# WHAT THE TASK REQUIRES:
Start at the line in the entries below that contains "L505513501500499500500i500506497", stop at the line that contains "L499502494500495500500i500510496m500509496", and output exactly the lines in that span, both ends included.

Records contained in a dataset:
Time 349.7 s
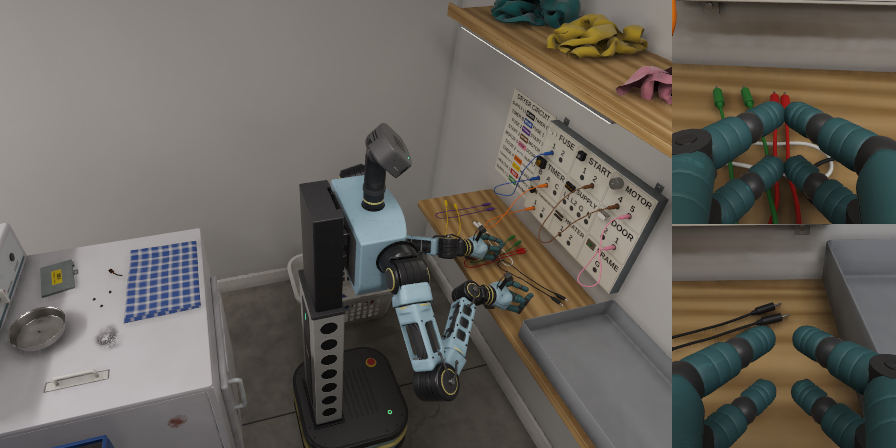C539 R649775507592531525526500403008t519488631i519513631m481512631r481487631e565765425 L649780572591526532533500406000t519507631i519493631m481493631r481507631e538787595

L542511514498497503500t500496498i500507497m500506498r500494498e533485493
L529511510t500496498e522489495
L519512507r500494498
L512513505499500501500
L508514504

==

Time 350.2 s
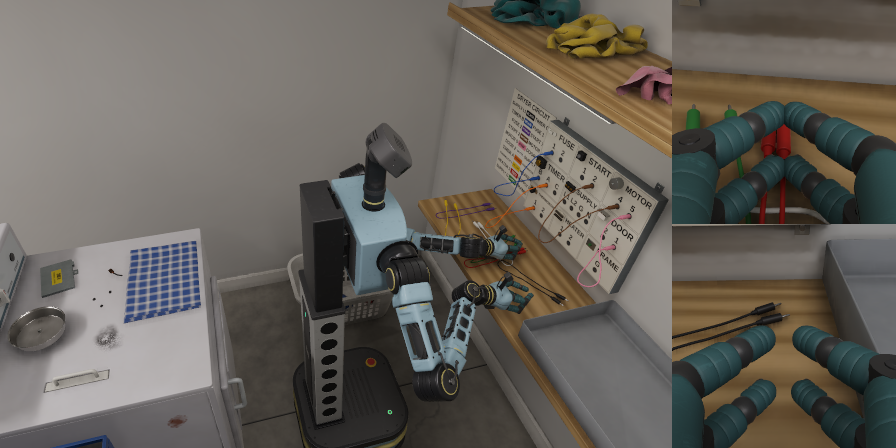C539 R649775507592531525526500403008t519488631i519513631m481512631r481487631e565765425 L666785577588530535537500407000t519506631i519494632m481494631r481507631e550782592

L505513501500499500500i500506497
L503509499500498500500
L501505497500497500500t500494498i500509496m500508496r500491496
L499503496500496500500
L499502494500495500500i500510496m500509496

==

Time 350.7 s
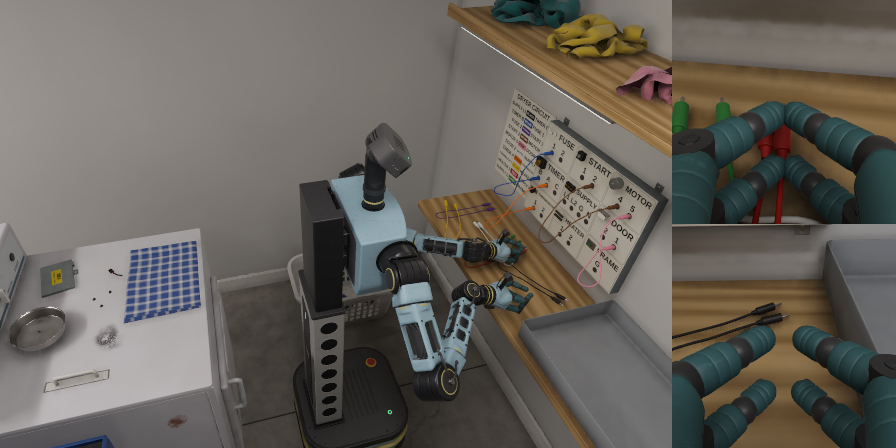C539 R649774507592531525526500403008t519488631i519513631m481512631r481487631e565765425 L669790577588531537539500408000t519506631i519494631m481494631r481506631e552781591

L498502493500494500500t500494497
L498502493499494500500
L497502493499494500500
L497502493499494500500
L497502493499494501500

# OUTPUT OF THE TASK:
L505513501500499500500i500506497
L503509499500498500500
L501505497500497500500t500494498i500509496m500508496r500491496
L499503496500496500500
L499502494500495500500i500510496m500509496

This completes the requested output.